How To Encourage Your Child To Get Good Grades

Children can be effectively motivated to achieve good grades in school through a combination of parental praise, encouragement, and support.

All parents want their kids to do well in school. We post their hand-drawn pictures on the refrigerator and hang ceramic handprints on the wall. At grade time we make a fuss over good or bad reports.

As children move through the academic system and come of age through the maturing process, they occasionally stumble and perhaps falter on the road to educational success. An important parental function is to be there for our kids when they encounter obstacles to their learning progress and guide them over or around these barriers to success.

If you are concerned about helping your child get high grades in school, the following tips may be helpful.

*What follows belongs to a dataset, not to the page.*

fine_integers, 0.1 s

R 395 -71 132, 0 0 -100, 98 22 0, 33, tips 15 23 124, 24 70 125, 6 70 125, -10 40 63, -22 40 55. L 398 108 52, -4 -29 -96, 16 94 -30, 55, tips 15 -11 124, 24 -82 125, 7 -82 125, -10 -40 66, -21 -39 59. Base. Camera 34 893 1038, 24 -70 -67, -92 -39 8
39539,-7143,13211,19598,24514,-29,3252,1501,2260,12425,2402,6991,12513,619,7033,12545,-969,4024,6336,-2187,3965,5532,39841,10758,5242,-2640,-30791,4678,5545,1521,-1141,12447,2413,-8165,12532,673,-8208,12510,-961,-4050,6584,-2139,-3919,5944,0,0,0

1. Talk about it. Don't expect your child to know what is expected or how you feel about the good or bad grades that come home at report time. Be clear in setting a reasonable standard. While you want to emphasize that careless neglect of studies will lead to loss of privileges (such as telephone, computer, or television), you should highlight the positives of earning good grades and what rewards may be expected.

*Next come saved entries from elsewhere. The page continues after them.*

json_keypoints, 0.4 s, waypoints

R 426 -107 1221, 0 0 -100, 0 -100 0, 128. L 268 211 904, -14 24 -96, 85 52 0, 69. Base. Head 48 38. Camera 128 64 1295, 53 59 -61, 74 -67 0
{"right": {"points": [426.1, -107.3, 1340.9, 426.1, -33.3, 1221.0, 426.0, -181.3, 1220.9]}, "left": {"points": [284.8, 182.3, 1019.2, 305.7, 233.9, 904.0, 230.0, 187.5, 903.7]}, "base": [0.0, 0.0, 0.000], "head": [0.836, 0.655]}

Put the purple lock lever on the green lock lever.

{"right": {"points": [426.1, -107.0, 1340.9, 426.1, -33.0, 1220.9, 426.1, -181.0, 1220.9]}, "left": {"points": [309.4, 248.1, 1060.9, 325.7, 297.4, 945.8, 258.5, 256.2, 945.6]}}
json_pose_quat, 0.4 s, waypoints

2. Write it down. Post a chart on the refrigerator for young children, or make a contract with high school kids that rewards high marks with driving or social privileges. Whatever your system is, make a written copy so students can check it anytime, especially if the guidelines are detailed or complex, such as awarding $5 per A, $4 per B, and nothing per C or lower. Ignoring children's school grades means they will likely not care either.

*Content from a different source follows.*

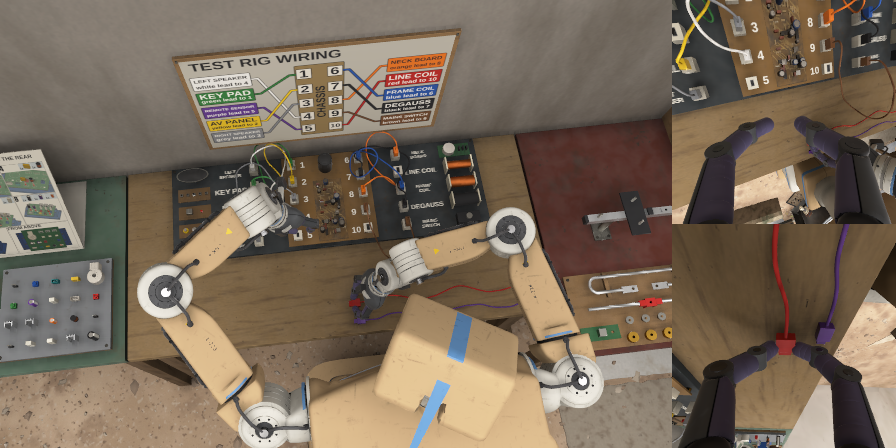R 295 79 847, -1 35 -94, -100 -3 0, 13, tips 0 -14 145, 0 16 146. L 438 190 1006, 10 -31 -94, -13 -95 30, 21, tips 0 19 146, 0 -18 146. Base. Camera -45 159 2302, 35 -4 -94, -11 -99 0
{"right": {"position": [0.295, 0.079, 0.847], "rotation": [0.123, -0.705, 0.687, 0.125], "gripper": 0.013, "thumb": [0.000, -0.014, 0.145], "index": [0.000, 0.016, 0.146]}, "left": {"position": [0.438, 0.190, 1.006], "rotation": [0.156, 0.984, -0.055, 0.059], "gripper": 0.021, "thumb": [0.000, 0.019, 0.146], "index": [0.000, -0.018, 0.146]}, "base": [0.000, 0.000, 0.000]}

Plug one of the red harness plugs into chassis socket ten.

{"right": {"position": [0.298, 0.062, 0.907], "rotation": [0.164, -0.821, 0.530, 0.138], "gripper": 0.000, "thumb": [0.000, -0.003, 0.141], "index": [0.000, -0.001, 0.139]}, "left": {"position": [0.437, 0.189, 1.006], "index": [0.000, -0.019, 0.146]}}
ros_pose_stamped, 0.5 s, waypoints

3. Offer a reward. As indicated above, rewards may be tangible, such as dollar amounts, or they may be intangible, like privileges. Be reasonable in assessing the value of your student's academic performance, keeping in mind that some kids are natural scholars while others are clearly the opposite.

4. Gear studies to your child's aptitude. If your son loves sports, order a software program that uses professional game clips or players' names to endorse a learning method. For kids who love the outdoors, suggest they ask for extra credit assignments connected to nature study. Look for ways to link personal interests to school progress.

5. Get involved. Volunteer at school. Studies show that parents who help out at their child's school tend to see improved grades in their children's report cards. You also may want to suggest that the teacher adopt a rewards program (using books, ice cream, fast food, etc.) as an incentive to prompt high achievement levels.

6. Give hugs. Recent research indicates that kids still like Mom and Dad to hug or embrace them, but not in front of their friends. Parents remain the most influential people in their kids' lives, so be a good role model in valuing education, reading for leisure, and praising academic success.

Kids are naturally curious and love to learn about things that interest them. Tap this quality to motivate your children to strive for excellence. Both you and they will benefit.